И время года: март. Коричнево-серая капель — вот и все прелести природы. (Напротив по-прежнему Лойтесдорф.)
«Как вы считаете, доктор, стоит ли мне поехать на экскурсию с моим 12 «А» в Бонн — осмотр бундестага? Беседы с действующими политиками. А потом дальше, в Андернах…»
(Теперь и он и она молчат: вверх-вниз по течению.)
Движение на Рейне убеждало больше, нежели мои доводы: медленно проплывают уютные суденышки с колышущимся мокрым бельем на корме и медленно затвердевает гипс на обточенных корнях, в которых убиты нервы. Собственно, то, что я собирался сказать: Шлоттау хотел свести с Крингсом счеты — ведь в Курляндии Крингс разжаловал его из фельдфебелей в рядовые, — ушло из кадра, вместе с грузовыми судами уплыло прочь, исчезло из виду. Я всегда легко отвлекался. (На экране то и дело кадры, введенные наплывом: Ирмгард Зайферт кормит декоративных рыбок.) Задолго до того, как у меня появилась невеста… (Трудности с наглядными пособиями.) Прежде чем я поступил в фирму «Диккерхофф — Ленгерих»… (Моя ученица Вероника Леванд: «Это субъективизм!») Будучи студентом в Аахене, я зарабатывал на жизнь, разнося продуктовые карточки вверх-вниз по лестницам. Моей епархией была Венлоуэрштрассе…

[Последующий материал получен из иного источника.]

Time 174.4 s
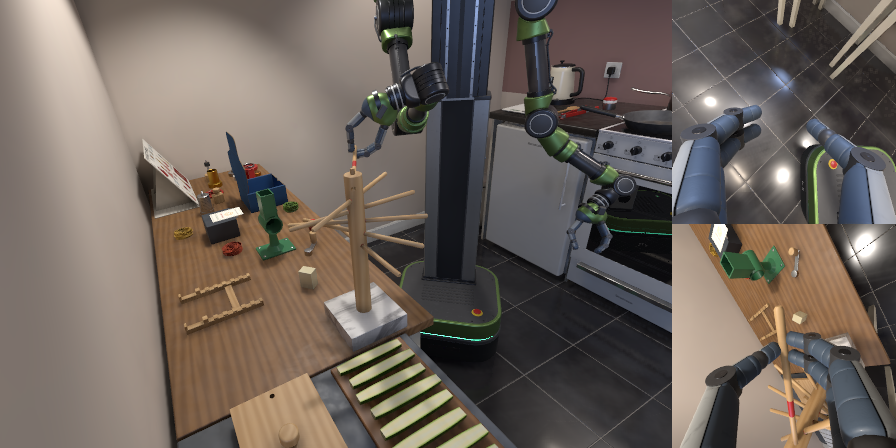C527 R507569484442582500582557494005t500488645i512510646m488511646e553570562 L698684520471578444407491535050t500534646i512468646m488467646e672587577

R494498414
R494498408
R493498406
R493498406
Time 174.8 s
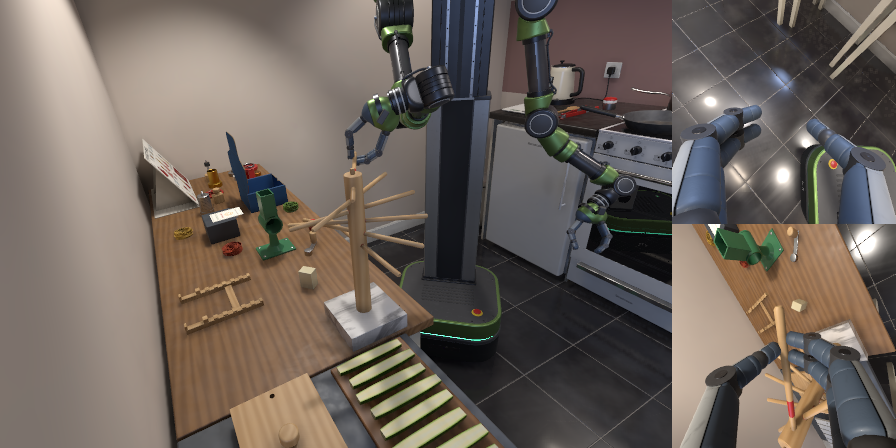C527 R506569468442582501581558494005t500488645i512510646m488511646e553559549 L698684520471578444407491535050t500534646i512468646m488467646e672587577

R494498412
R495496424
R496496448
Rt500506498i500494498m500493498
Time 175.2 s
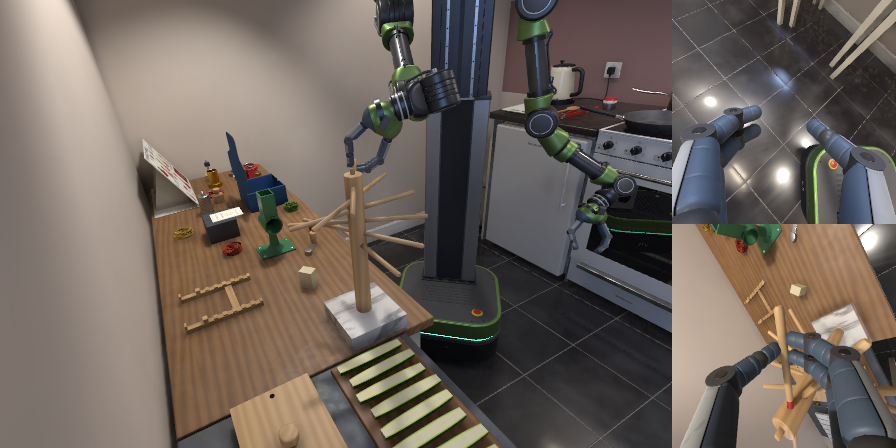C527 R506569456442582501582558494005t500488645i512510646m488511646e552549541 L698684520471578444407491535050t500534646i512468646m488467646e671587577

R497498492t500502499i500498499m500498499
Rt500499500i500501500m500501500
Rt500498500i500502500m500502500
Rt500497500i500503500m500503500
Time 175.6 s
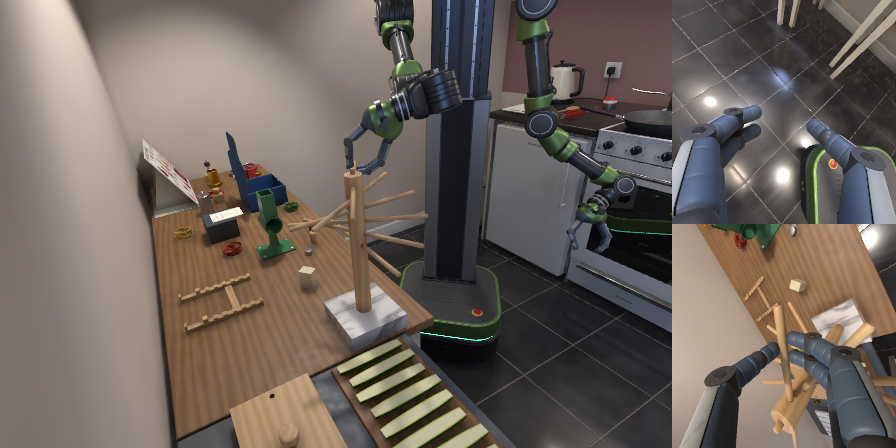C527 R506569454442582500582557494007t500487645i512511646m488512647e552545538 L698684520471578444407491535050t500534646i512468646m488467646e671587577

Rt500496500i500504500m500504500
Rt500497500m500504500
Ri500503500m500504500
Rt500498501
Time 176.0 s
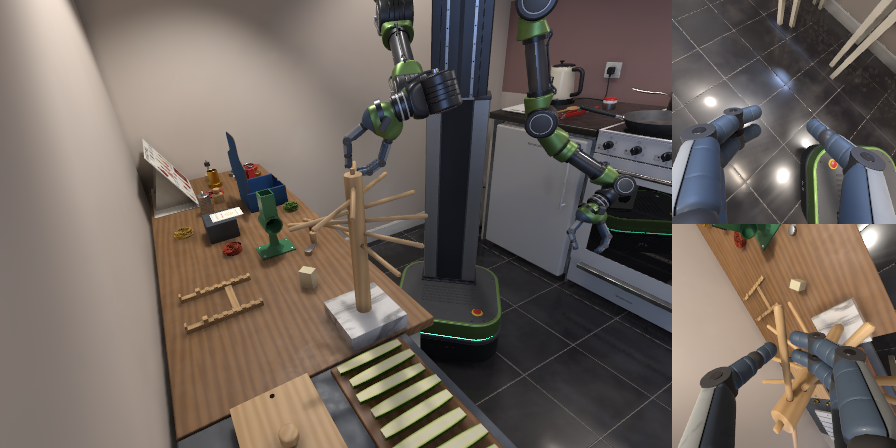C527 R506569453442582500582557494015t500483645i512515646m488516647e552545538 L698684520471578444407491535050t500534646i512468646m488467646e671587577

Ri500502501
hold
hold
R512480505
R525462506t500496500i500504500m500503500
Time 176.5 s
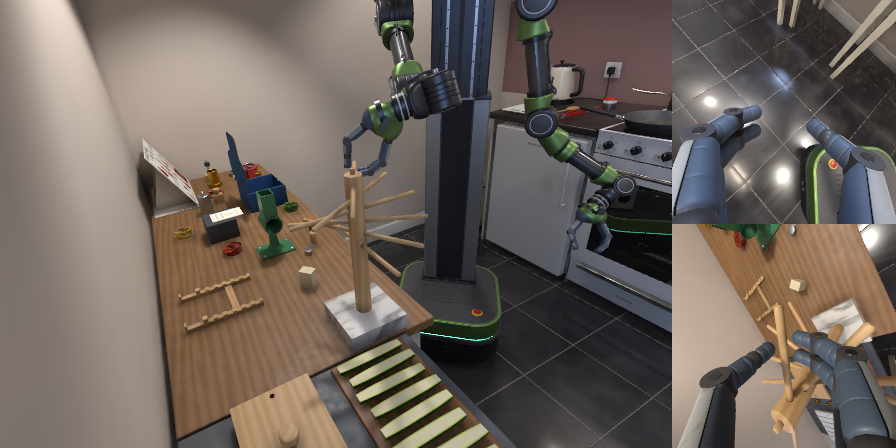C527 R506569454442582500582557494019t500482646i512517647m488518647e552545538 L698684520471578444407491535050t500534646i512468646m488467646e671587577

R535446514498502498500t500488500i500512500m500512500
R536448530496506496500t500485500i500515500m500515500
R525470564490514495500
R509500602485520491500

Жил да был на свете студент, который за плату разносил продуктовые карточки. Он разносил их по девятиквартирному доходному дому, который торчал один посреди развалин. Левой рукой студент Высшего технического училища придерживал клеенчатый портфель с талонами на хлеб, мясо, жиры и другие продукты, со списком жильцов и с несколькими учебниками по статике, а большим пальцем правой руки нажимал на кнопку звонка.
«Войдите же на минутку».
В квартире этой вдовы студент, уже учась на первом курсе, отчасти утратил врожденную застенчивость, а также научился сосредоточиваться. С той поры в памяти у него застряла фотография беззаботно смеющегося обер-фельдфебеля — ведь время от времени он отводил взгляд, — фотография в рамке стояла на тумбочке у кровати среди безделушек.
Фамилия вдовы была Лёвит, нет, вовсе нет, так звали женщину в квартире напротив, которая сказала студенту, когда он большим пальцем правой руки нажимал на кнопку звонка: «Входите же, молодой человек, моя сестра пошла брать ордера в хозотделе, но я не прочь тоже». Скоро — и чем дальше, тем лучше — студент научился вытаскивать бигуди из ее волос, довольно-таки рыжих.

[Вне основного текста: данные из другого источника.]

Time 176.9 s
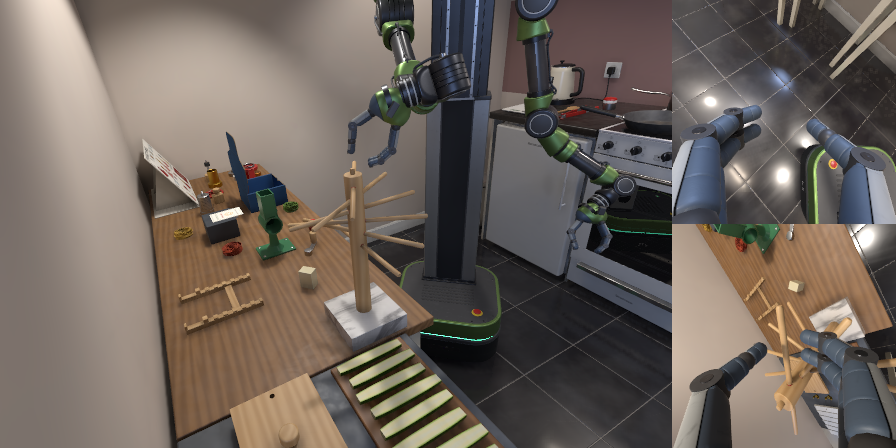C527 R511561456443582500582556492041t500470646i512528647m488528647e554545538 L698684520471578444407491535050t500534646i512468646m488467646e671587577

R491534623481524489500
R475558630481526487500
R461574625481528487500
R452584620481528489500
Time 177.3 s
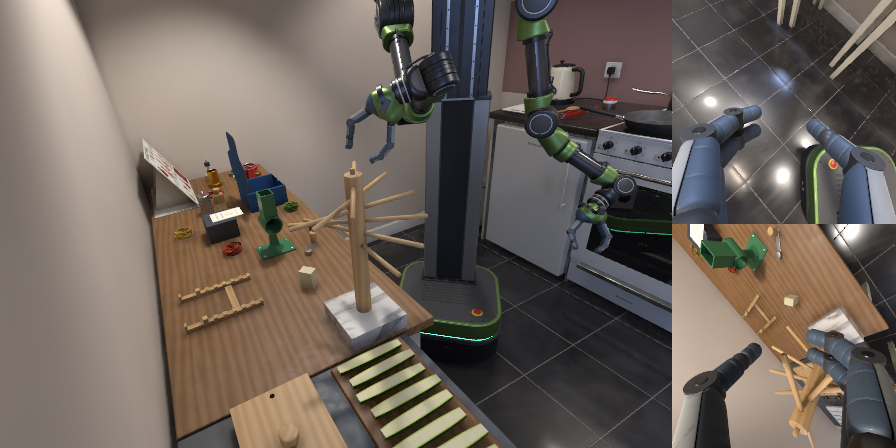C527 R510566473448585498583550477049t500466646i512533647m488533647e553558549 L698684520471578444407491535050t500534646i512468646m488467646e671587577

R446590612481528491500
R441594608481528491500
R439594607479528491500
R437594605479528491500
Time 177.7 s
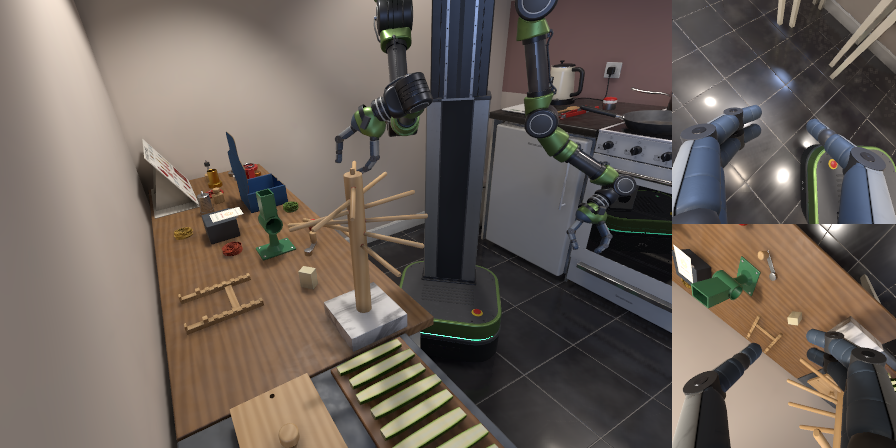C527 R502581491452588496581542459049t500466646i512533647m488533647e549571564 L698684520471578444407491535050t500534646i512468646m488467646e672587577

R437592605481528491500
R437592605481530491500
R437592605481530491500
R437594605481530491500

Нет, золотисто-рыжей была девочка в квартире слева на втором этаже, которой он помогал делать уроки, и она благополучно перешла в следующий класс. А вот девочка в квартире напротив осталась на второй год, потому что студенту не разрешали заниматься с ней. Он должен был заниматься с ее мамашей, пока не вмешался сын и не пригрозил: «Подожди, вот вернется отец из плена, он тебе покажет…»

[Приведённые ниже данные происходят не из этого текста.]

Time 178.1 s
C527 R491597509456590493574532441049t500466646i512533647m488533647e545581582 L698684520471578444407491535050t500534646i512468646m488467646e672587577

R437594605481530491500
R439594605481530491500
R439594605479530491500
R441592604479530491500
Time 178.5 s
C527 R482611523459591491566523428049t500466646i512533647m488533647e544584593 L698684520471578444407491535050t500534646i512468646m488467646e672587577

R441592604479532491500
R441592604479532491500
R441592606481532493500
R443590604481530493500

Да, еще студентом я любил такого рода перепалки, тем более что у госпожи Подцум водился натуральный кофе, и не только кофе, а еще и свиное сало со шкварками и с яблоками, часть этой вкуснятины, пожалуй, с кило, а может и больше, студент уносил на третий этаж, да так ловко, что госпожа Подцум ничего не замечала; возможно, впрочем, что, будучи женщиной умной, она просто не желала замечать.